Reputation: 125
I'm using spring integration aws to poll an S3 resource and get files from the S3 bucket and process them using spring integration. Below is what i have :
AmazonS3 amazonS3 = new AmazonS3Client(new BasicAWSCredentials(accessKey, secretKey));
@Bean
IntegrationFlow fileReadingFlow() {
return IntegrationFlows
.from(s3InboundFileSynchronizingMessageSource(),
e -> e.poller(p -> p.fixedDelay(30, TimeUnit.SECONDS)))

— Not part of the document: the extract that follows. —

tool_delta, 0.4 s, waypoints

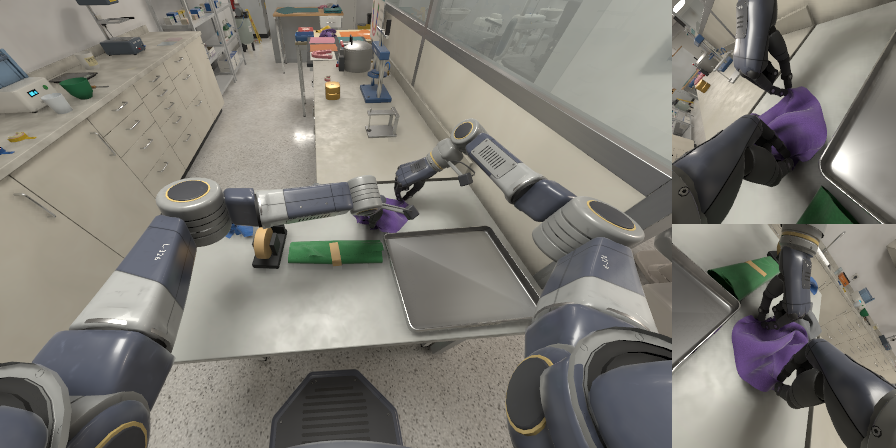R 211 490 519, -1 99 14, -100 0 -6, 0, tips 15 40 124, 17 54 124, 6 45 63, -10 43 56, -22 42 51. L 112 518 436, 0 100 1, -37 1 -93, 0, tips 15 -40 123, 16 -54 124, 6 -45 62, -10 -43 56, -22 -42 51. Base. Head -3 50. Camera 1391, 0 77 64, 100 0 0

.handle(receiptProcessor())
.get();
}
@Bean
public S3InboundFileSynchronizer s3InboundFileSynchronizer() {
S3InboundFileSynchronizer synchronizer = new S3InboundFileSynchronizer(amazonS3);
synchronizer.setDeleteRemoteFiles(false);
synchronizer.setPreserveTimestamp(true);
synchronizer.setRemoteDirectory(s3BucketName.concat("/").concat(s3InboundFolder));
synchronizer.setFilter(new S3RegexPatternFileListFilter(".*\\.dat\\.{0,1}\\d{0,2}"));
return synchronizer;
}
@Bean
public S3InboundFileSynchronizingMessageSource s3InboundFileSynchronizingMessageSource() {
S3InboundFileSynchronizingMessageSource messageSource =
new S3InboundFileSynchronizingMessageSource(s3InboundFileSynchronizer());
messageSource.setAutoCreateLocalDirectory(false);
messageSource.setLocalDirectory(new File(inboundDir));
messageSource.setLocalFilter(new AcceptOnceFileListFilter<File>());
return messageSource;
}
and my S3 bucket and key is :
bucketName = shipmentReceipts
key = receipts/originalReceipts/inbound/receipt1.dat
So i'm facing 2 issues with this implementation:
1. The inboundDir folder name is being renamed to a different path name with the s3key appended to it thus causing a FileNotFoundException
. I traced this to the the below code in AbstractInboundFileSynchronizer.java
file:
protected void copyFileToLocalDirectory(String remoteDirectoryPath, F remoteFile, File localDirectory,
Session<F> session) throws IOException {
String remoteFileName = this.getFilename(remoteFile);
String localFileName = **this.generateLocalFileName(remoteFileName);**
String remoteFilePath = remoteDirectoryPath != null
? (remoteDirectoryPath + this.remoteFileSeparator + remoteFileName)
: remoteFileName;
if (!this.isFile(remoteFile)) {
if (this.logger.isDebugEnabled()) {
this.logger.debug("cannot copy, not a file: " + remoteFilePath);
}
return;
}
**File localFile = new File(localDirectory, localFileName);**
if (!localFile.exists()) {........
So it ends up looking for a file path C:\SpringAws\S3inbound\receipts\originalReceipts\inbound\receipt1.dat which it doesnt find and gives that FileNotFoundException
error. Instead it should just be copying to local folder C:\SpringAws\S3inbound\receipt1.dat
While pulling the S3 objects i noticed it was pulling all objects under shipmentReceipts/receipts
instead of shipmentReceipts/receipts/originalReceipts/inbound
On debugging further i found that the below code snippet in S3Session.java
is responsible for it:
@Override
public S3ObjectSummary[] list(String path) throws IOException {
Assert.hasText(path, "'path' must not be empty String.");
String[] bucketPrefix = path.split("/");
Assert.state(bucketPrefix.length > 0 && bucketPrefix[0].length() >= 3,
"S3 bucket name must be at least 3 characters long.");
String bucket = resolveBucket(bucketPrefix[0]);
ListObjectsRequest listObjectsRequest = new ListObjectsRequest()
.withBucketName(bucket);
if (bucketPrefix.length > 1) {
**listObjectsRequest.setPrefix(bucketPrefix[1]);**
}
/*
For listing objects, Amazon S3 returns up to 1,000 keys in the response.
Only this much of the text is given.